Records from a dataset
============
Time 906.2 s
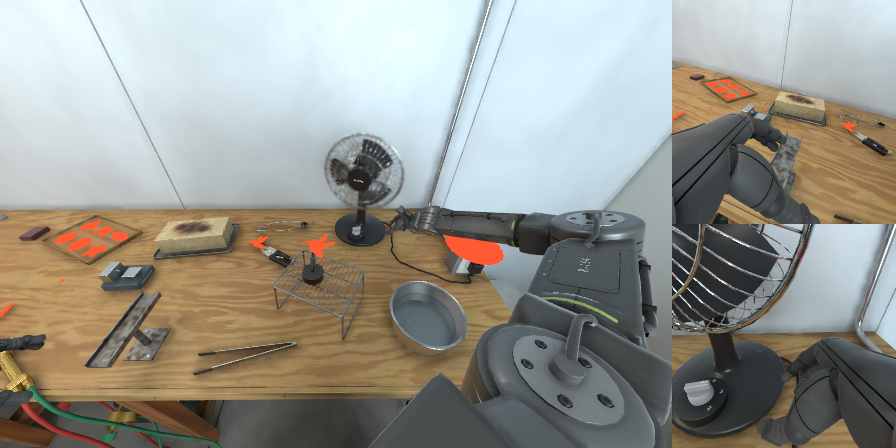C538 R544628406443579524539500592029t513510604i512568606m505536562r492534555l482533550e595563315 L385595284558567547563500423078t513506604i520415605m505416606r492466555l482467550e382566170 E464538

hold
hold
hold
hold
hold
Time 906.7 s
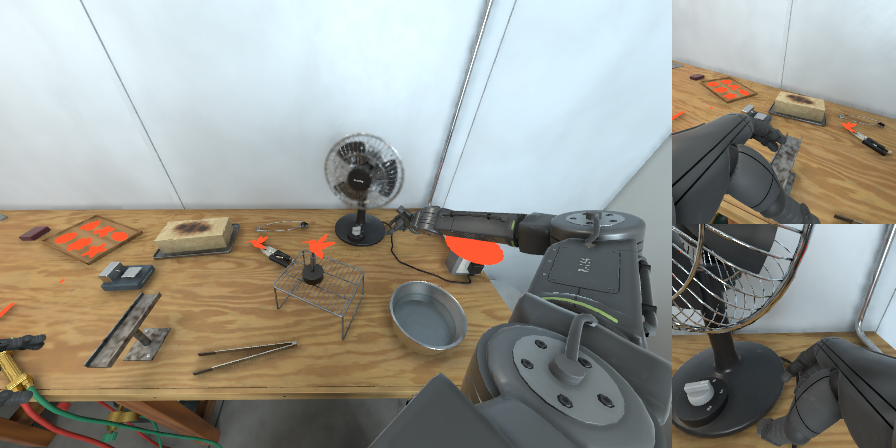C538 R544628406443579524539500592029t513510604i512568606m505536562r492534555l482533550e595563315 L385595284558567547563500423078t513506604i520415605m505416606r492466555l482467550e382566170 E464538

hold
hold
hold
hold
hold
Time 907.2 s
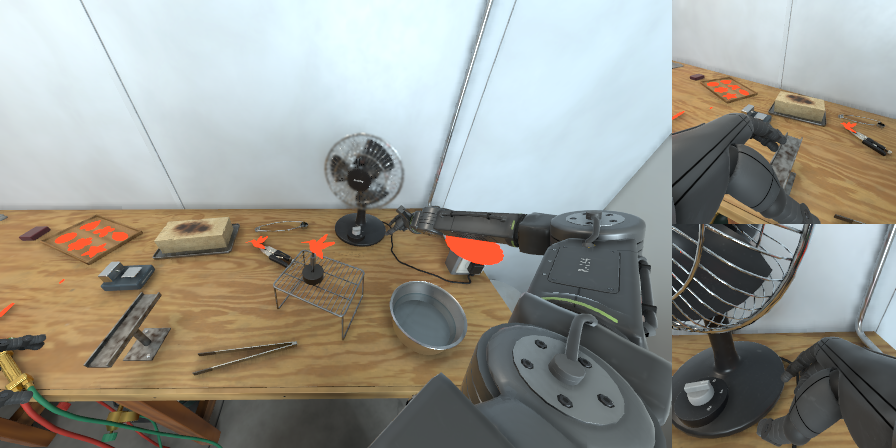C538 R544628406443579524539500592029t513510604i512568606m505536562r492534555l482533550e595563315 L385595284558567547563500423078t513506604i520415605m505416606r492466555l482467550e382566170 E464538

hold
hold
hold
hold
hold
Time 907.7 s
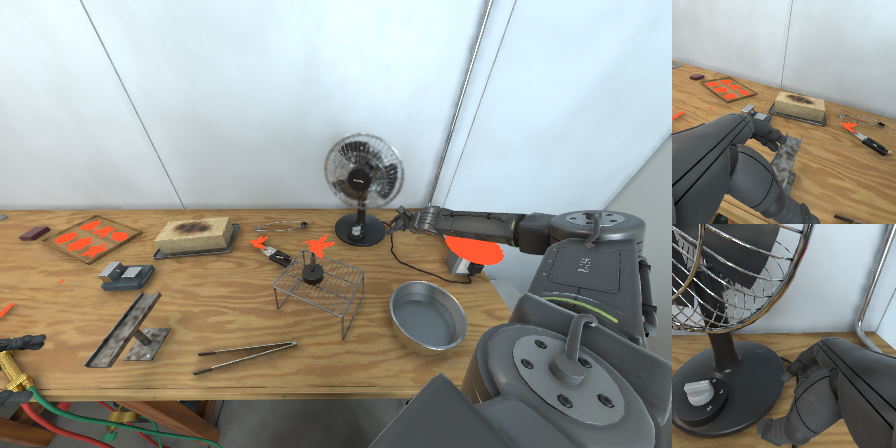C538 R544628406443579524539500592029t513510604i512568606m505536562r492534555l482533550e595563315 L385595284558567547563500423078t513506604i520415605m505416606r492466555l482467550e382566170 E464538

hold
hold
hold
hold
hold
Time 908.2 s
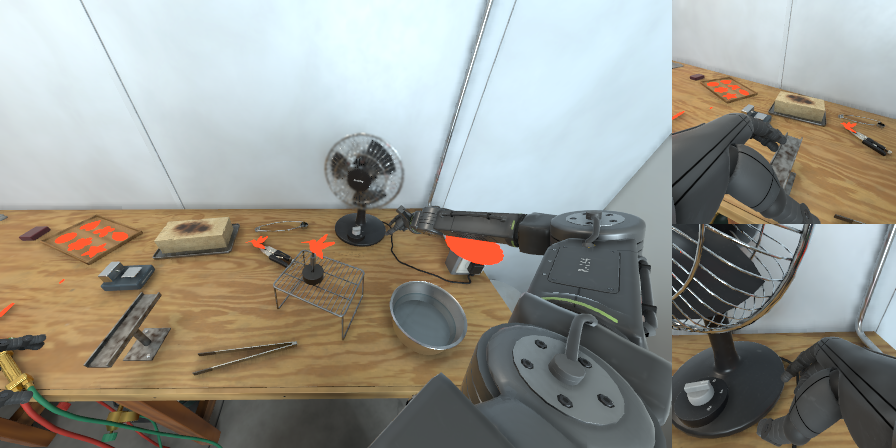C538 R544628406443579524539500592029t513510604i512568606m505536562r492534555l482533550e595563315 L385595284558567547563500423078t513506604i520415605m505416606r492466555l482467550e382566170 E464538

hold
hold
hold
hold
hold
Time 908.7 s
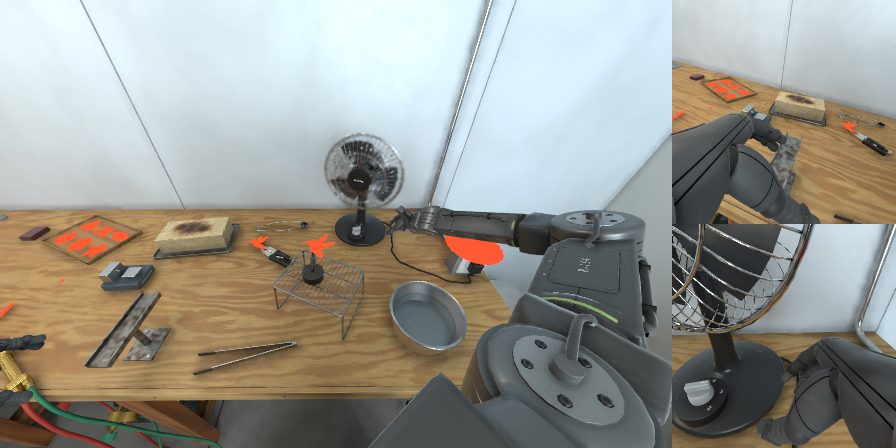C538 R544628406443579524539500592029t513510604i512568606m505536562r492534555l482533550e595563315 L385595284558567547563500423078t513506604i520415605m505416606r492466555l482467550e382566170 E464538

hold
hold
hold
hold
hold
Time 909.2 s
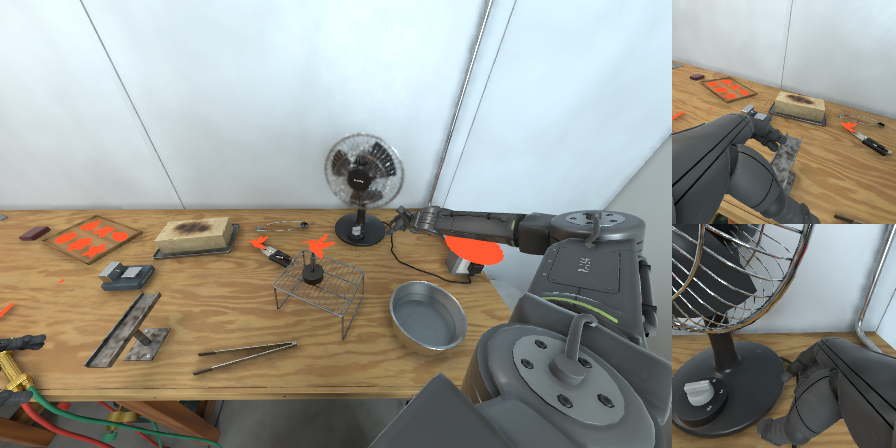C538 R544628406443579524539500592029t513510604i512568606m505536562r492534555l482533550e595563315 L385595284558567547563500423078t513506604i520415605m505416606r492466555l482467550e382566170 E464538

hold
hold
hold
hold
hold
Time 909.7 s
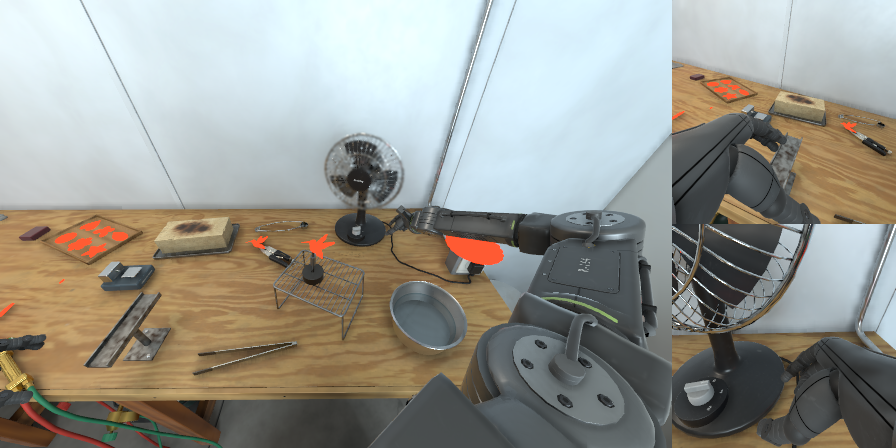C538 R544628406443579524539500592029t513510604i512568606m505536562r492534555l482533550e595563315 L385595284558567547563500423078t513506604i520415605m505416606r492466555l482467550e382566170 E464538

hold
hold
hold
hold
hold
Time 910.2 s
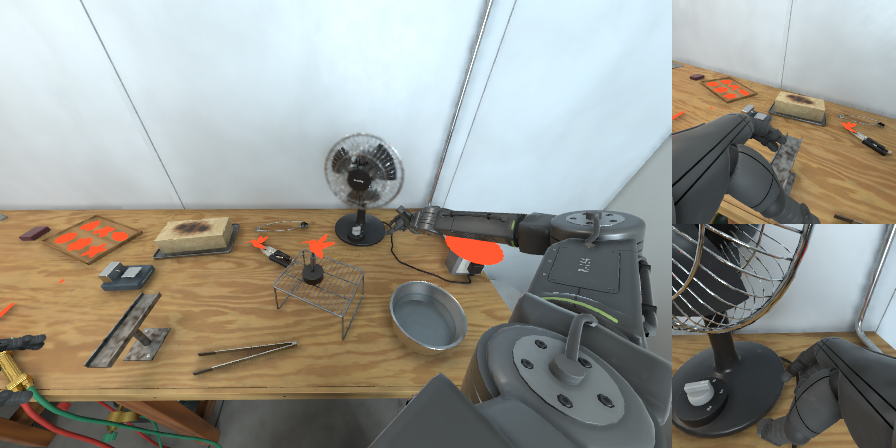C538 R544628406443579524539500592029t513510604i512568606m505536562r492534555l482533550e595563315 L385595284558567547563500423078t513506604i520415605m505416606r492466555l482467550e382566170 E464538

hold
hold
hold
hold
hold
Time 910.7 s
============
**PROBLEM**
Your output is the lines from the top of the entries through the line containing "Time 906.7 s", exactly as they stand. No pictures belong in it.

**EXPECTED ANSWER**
Time 906.2 s
C538 R544628406443579524539500592029t513510604i512568606m505536562r492534555l482533550e595563315 L385595284558567547563500423078t513506604i520415605m505416606r492466555l482467550e382566170 E464538

hold
hold
hold
hold
hold
Time 906.7 s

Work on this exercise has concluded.